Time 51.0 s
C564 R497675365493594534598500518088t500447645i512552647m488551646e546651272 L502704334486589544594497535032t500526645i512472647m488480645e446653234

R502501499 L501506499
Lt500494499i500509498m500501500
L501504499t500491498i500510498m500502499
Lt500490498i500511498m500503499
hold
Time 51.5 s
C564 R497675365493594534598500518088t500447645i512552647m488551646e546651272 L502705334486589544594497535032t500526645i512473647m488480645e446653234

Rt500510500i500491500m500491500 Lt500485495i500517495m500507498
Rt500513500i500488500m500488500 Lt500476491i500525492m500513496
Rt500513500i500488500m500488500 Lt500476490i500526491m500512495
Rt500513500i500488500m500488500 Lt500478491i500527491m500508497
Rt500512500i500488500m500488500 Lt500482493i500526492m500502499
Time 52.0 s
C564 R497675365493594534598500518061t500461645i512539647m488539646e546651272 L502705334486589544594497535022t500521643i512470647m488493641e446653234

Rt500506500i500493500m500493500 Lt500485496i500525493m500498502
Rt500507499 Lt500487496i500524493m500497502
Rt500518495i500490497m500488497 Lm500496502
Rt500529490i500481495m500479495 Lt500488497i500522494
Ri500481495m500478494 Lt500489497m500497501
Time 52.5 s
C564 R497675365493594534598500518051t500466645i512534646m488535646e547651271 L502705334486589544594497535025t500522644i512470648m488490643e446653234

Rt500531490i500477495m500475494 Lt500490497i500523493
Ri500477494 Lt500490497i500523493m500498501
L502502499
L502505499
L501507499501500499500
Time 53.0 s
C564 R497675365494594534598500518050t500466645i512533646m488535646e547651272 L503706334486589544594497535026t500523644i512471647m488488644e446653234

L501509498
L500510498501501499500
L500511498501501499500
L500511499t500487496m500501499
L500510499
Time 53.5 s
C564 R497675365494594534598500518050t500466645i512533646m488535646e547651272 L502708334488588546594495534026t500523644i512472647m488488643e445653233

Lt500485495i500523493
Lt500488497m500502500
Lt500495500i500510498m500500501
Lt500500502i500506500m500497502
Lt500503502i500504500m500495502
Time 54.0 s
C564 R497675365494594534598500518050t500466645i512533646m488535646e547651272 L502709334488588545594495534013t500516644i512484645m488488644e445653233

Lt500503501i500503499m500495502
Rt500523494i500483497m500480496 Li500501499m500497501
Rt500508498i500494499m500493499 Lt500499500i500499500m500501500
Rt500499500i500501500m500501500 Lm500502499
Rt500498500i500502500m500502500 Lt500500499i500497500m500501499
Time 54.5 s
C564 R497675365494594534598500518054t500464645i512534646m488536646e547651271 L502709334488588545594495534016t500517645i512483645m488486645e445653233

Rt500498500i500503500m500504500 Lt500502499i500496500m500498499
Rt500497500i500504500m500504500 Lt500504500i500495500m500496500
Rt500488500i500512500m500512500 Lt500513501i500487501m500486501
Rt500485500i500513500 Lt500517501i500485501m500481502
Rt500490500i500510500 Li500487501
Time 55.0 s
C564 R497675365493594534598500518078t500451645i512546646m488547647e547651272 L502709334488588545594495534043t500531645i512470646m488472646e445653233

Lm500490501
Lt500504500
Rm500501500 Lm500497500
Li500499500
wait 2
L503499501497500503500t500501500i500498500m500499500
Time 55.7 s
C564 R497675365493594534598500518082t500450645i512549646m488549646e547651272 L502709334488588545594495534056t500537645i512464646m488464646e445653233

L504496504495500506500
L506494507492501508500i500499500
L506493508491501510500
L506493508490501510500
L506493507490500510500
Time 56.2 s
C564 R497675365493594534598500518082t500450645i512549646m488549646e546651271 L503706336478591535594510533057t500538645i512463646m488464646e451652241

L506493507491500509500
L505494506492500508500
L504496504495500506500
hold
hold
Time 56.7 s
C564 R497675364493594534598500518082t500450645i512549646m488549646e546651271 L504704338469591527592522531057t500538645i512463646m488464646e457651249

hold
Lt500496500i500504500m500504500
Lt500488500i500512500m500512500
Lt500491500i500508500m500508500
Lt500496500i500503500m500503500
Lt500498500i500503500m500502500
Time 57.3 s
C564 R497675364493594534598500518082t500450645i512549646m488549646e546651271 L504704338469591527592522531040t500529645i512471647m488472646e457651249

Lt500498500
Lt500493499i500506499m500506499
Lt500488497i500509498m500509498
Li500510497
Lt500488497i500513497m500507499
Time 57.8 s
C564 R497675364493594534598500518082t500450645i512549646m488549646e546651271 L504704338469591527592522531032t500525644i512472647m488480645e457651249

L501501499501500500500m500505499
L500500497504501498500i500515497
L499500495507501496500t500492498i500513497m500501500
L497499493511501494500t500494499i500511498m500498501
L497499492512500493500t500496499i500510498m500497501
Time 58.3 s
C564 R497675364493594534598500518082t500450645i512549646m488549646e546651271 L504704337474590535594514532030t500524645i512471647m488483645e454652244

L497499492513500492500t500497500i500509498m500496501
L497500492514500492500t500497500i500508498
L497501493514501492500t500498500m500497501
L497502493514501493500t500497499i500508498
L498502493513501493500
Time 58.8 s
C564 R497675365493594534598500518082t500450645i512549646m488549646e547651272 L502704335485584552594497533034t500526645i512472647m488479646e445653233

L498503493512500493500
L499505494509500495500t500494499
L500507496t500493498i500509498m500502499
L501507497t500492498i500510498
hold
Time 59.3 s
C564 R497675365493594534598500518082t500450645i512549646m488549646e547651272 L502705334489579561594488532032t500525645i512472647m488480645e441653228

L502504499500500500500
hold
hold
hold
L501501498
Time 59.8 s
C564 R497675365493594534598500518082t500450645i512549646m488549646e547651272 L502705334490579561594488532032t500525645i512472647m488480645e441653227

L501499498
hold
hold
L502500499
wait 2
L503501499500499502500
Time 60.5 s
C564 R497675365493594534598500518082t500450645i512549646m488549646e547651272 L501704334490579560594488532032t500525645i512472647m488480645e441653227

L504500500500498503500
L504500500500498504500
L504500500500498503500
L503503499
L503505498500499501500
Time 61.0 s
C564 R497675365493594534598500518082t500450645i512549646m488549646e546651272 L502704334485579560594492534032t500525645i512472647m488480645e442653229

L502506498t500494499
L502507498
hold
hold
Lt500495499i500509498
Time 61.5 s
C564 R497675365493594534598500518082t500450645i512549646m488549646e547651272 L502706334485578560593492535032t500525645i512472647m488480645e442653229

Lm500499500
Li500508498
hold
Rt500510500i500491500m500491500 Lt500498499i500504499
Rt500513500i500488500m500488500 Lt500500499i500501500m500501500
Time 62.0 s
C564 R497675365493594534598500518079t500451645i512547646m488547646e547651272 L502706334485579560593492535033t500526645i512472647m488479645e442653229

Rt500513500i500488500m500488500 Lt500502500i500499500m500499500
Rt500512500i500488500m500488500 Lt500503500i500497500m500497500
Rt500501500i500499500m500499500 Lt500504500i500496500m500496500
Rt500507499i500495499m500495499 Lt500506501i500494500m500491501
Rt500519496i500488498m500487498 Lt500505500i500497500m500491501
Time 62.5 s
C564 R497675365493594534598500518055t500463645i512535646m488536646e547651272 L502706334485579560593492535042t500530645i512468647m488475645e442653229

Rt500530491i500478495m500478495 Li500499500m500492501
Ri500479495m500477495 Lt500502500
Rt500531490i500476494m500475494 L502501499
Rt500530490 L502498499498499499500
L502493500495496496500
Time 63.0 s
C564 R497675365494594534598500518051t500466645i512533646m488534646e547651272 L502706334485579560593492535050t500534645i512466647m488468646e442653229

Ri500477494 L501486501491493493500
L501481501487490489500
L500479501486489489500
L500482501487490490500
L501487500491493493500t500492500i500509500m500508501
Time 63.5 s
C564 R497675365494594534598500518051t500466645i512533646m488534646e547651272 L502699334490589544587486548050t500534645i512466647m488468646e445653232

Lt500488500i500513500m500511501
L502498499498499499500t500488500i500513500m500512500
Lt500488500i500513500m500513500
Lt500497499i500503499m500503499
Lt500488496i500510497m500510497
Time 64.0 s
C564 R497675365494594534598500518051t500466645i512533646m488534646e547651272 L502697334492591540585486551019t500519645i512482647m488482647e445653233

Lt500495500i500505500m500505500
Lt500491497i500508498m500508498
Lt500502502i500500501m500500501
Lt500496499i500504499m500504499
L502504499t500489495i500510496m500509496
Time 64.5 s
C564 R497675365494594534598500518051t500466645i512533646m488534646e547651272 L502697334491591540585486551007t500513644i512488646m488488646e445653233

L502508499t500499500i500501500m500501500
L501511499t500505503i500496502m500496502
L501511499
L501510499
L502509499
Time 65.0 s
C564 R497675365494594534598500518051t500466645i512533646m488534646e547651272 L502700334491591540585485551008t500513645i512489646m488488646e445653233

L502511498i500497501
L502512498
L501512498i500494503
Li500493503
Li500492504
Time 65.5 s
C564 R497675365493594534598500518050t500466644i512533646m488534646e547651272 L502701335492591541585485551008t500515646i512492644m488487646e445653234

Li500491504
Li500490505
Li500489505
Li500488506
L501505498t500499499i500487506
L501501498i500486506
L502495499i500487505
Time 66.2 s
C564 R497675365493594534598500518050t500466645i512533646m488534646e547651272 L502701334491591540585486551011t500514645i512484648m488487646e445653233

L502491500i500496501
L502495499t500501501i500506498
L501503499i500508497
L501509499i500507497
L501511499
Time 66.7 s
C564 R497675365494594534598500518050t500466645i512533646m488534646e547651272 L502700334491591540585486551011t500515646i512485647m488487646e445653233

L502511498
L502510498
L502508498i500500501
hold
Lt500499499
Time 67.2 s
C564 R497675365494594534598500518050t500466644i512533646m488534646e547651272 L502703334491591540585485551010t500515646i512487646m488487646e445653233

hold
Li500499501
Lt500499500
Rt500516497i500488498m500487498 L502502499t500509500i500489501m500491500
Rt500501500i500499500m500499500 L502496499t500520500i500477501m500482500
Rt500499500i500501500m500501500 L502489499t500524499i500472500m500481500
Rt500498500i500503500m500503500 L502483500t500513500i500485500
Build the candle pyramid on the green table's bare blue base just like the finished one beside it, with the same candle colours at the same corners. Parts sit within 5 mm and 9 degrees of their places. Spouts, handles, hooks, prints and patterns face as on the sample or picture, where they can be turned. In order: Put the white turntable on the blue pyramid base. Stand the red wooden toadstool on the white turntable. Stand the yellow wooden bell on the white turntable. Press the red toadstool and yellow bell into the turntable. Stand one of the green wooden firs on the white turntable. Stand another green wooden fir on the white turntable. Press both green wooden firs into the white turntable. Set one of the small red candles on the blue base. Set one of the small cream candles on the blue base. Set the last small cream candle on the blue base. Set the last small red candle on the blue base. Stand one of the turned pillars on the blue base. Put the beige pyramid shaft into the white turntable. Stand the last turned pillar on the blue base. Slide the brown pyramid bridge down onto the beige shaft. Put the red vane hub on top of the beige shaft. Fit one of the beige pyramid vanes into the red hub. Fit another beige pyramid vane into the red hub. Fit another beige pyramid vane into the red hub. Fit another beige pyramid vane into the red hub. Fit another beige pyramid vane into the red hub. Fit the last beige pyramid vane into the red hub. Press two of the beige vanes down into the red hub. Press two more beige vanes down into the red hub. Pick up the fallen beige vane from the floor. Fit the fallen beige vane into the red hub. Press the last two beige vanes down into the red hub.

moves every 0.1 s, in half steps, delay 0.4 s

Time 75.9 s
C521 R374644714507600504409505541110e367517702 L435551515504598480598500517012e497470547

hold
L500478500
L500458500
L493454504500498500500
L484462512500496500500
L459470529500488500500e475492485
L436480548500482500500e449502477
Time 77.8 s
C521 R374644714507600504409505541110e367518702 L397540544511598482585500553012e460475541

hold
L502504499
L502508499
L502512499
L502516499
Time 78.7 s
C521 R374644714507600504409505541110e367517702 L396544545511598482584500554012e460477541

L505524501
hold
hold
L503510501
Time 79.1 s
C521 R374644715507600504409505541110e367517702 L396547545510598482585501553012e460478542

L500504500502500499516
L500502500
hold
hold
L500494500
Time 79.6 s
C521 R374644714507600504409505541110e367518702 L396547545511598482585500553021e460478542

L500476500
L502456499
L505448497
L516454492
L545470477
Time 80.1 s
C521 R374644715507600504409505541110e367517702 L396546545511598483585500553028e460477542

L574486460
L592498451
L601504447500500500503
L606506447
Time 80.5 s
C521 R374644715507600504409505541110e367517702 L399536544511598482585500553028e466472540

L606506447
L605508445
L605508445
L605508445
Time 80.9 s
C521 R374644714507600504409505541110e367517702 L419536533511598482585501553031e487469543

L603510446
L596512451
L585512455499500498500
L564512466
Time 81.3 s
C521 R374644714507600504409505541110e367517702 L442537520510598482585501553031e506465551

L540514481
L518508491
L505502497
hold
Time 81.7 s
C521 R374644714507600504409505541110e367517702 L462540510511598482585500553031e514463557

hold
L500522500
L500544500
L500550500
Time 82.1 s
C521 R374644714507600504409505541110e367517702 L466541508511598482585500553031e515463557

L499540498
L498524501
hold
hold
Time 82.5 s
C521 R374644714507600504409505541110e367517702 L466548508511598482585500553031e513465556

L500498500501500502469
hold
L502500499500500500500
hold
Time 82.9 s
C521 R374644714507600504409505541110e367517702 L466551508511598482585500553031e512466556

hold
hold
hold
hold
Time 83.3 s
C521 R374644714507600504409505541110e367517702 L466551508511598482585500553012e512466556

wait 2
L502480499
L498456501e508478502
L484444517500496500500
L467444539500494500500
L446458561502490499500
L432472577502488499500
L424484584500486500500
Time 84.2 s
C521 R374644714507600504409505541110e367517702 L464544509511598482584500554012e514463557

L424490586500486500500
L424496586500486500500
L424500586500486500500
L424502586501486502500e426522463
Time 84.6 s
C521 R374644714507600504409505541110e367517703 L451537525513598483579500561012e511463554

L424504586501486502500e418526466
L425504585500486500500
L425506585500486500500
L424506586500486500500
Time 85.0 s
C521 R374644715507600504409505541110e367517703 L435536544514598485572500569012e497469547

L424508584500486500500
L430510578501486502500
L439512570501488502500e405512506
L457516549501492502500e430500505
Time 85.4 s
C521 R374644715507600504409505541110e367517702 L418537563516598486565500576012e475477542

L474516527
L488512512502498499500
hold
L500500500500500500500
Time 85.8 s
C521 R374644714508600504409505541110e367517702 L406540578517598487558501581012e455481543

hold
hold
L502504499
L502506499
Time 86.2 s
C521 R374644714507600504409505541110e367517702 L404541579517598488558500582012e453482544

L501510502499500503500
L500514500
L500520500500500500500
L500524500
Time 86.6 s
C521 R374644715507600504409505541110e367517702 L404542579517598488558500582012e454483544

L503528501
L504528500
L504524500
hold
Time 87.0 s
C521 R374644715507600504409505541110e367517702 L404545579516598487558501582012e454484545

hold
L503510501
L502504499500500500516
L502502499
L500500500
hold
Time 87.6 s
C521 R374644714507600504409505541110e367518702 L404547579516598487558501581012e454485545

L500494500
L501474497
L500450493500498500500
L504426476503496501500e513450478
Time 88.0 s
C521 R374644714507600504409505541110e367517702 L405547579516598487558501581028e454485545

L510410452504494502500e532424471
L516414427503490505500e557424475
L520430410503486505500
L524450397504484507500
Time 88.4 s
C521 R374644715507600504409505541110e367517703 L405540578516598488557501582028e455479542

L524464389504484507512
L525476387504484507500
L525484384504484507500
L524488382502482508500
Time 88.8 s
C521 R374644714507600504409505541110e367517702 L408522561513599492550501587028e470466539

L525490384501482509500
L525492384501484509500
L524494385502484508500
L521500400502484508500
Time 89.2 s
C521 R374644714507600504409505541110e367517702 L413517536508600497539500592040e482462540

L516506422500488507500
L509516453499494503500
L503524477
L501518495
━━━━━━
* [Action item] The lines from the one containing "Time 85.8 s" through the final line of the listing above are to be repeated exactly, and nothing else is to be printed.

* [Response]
Time 85.8 s
C521 R374644714508600504409505541110e367517702 L406540578517598487558501581012e455481543

hold
hold
L502504499
L502506499
Time 86.2 s
C521 R374644714507600504409505541110e367517702 L404541579517598488558500582012e453482544

L501510502499500503500
L500514500
L500520500500500500500
L500524500
Time 86.6 s
C521 R374644715507600504409505541110e367517702 L404542579517598488558500582012e454483544

L503528501
L504528500
L504524500
hold
Time 87.0 s
C521 R374644715507600504409505541110e367517702 L404545579516598487558501582012e454484545

hold
L503510501
L502504499500500500516
L502502499
L500500500
hold
Time 87.6 s
C521 R374644714507600504409505541110e367518702 L404547579516598487558501581012e454485545

L500494500
L501474497
L500450493500498500500
L504426476503496501500e513450478
Time 88.0 s
C521 R374644714507600504409505541110e367517702 L405547579516598487558501581028e454485545

L510410452504494502500e532424471
L516414427503490505500e557424475
L520430410503486505500
L524450397504484507500
Time 88.4 s
C521 R374644715507600504409505541110e367517703 L405540578516598488557501582028e455479542

L524464389504484507512
L525476387504484507500
L525484384504484507500
L524488382502482508500
Time 88.8 s
C521 R374644714507600504409505541110e367517702 L408522561513599492550501587028e470466539

L525490384501482509500
L525492384501484509500
L524494385502484508500
L521500400502484508500
Time 89.2 s
C521 R374644714507600504409505541110e367517702 L413517536508600497539500592040e482462540

L516506422500488507500
L509516453499494503500
L503524477
L501518495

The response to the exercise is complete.